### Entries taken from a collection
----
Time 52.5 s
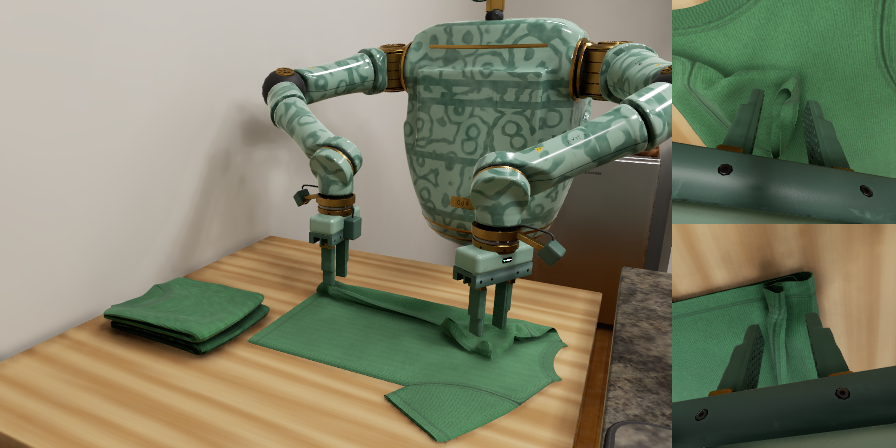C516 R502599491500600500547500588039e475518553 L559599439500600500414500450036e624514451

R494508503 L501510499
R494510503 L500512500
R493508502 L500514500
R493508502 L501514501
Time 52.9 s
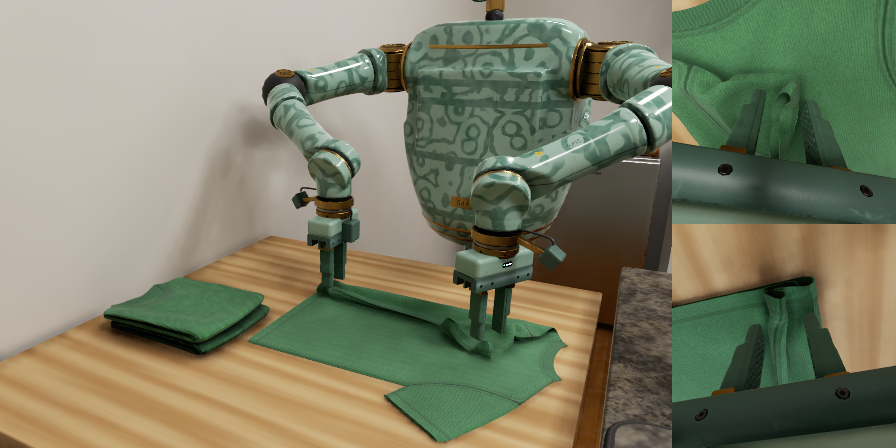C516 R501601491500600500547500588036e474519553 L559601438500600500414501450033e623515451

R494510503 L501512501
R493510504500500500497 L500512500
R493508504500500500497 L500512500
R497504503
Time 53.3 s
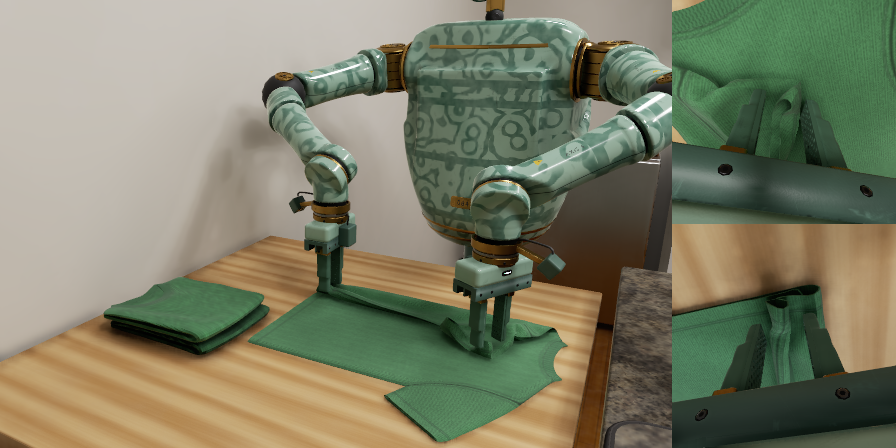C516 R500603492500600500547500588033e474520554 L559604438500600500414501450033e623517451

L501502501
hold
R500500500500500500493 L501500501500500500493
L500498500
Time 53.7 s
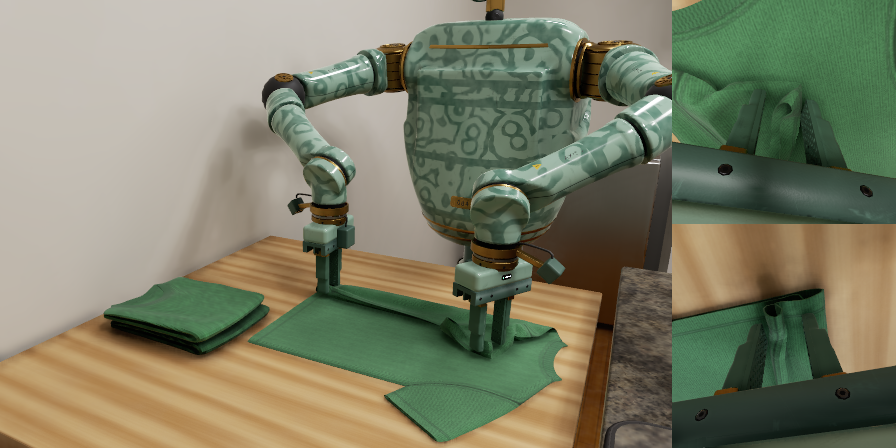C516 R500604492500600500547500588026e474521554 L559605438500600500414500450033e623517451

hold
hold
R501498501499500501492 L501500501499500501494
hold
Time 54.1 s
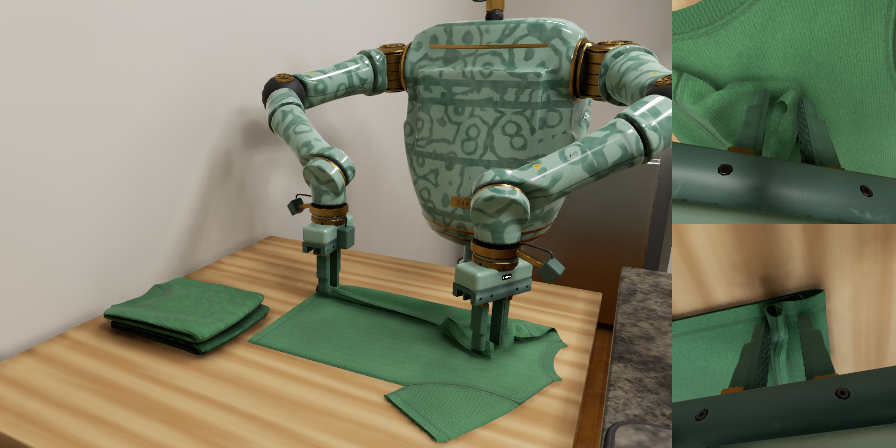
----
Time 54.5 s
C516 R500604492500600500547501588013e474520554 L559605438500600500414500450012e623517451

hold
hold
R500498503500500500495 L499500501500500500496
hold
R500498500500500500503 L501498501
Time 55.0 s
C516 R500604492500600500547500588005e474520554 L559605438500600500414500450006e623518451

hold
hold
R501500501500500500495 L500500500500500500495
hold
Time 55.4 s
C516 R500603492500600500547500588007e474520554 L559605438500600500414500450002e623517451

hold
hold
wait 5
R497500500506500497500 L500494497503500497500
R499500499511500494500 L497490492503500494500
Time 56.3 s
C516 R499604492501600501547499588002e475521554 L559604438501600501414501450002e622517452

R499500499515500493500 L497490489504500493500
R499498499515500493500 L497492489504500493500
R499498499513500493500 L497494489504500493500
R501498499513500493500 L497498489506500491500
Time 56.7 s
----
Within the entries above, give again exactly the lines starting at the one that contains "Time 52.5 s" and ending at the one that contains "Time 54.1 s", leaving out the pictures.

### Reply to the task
Time 52.5 s
C516 R502599491500600500547500588039e475518553 L559599439500600500414500450036e624514451

R494508503 L501510499
R494510503 L500512500
R493508502 L500514500
R493508502 L501514501
Time 52.9 s
C516 R501601491500600500547500588036e474519553 L559601438500600500414501450033e623515451

R494510503 L501512501
R493510504500500500497 L500512500
R493508504500500500497 L500512500
R497504503
Time 53.3 s
C516 R500603492500600500547500588033e474520554 L559604438500600500414501450033e623517451

L501502501
hold
R500500500500500500493 L501500501500500500493
L500498500
Time 53.7 s
C516 R500604492500600500547500588026e474521554 L559605438500600500414500450033e623517451

hold
hold
R501498501499500501492 L501500501499500501494
hold
Time 54.1 s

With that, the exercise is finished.